The first speaker, Angela Navarro, a Bolivian climate negotiator who took the time from the official COP15 negotiations to come participate in the panel,
urged a much more aggressive climate program than is being presented at the official summit, calling to keep the temperature increase in global temperatures at 1.5 degrees and suggesting that developed countries should contribute 3% of their GDP to developing, or historically exploited countries. After the audience clapped, Navarro seemed elated by the response she received. "When I talk about reparations at the official negotiations, they don't clap. They don't want to hear what we're saying there." Indeed, calls for climate debt reparations are unlikely to be met with sympathy or interest at the official COP15 summit, where delegates from developed countries seem to be holding themselves to one lifestyle standard and one emissions limit while holding poorer countries to a different one, as evidenced by the leaked Danish-text. They seem to be sweating their way through the COP15 negotiations, trying to get away with the most lax emissions limits possible while still being able to come out of the Bella Center at the end with a smile, saying, "We've done something historic."

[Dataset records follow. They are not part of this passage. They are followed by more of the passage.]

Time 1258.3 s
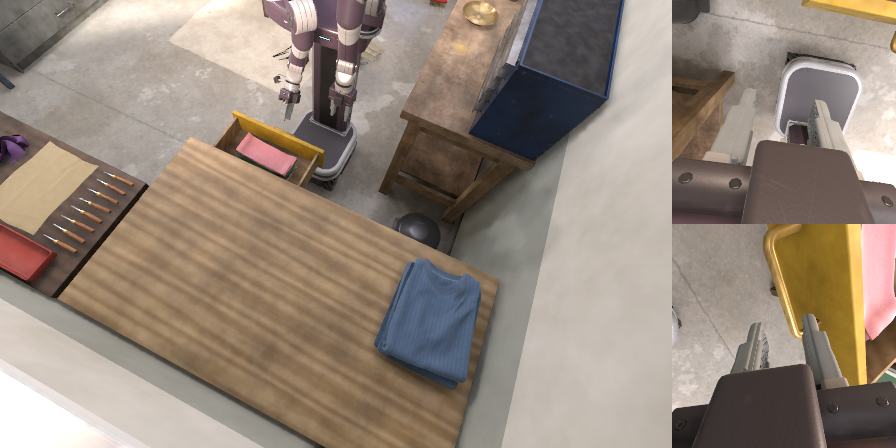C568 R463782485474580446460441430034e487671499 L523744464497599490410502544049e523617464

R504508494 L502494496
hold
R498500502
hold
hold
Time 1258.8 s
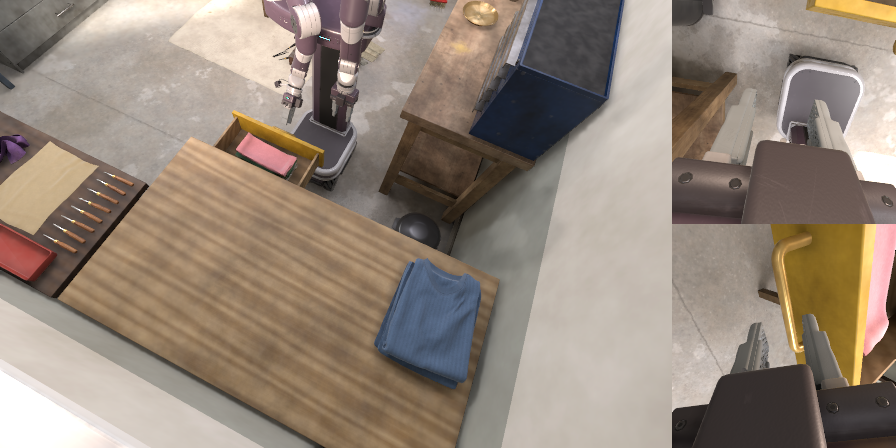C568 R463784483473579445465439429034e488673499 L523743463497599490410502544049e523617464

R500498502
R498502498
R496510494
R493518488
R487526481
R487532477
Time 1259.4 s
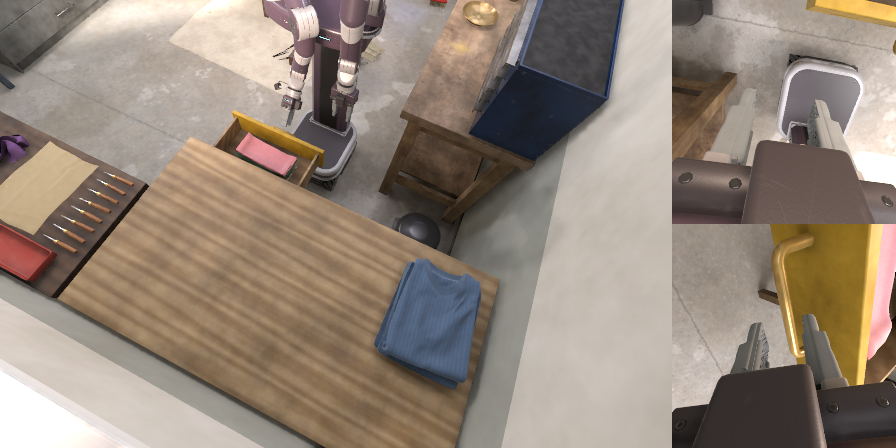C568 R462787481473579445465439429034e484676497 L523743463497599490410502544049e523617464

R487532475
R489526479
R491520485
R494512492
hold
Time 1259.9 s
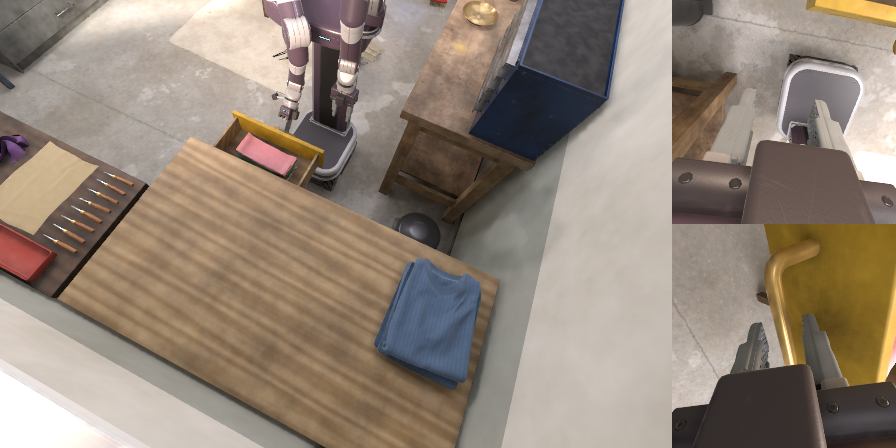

Sadly, given the death of the public-option, this seems to be the same political tactic with healthcare as well -- provide the illusion of a historic-seeming "victory" while accomplishing the absolute bare minimum to not be disregarded as a failure. Like 'I Can't Believe It's Not Butter!', it looks like change, it tastes like change, but it...isn't change.

The COP15, nearly everyone has agreed, is likely to be a big COP-OUT. Naomi Klein received a resounding applause after the final, stern words of her speech. "Put pressure on governments that say they care about the climate."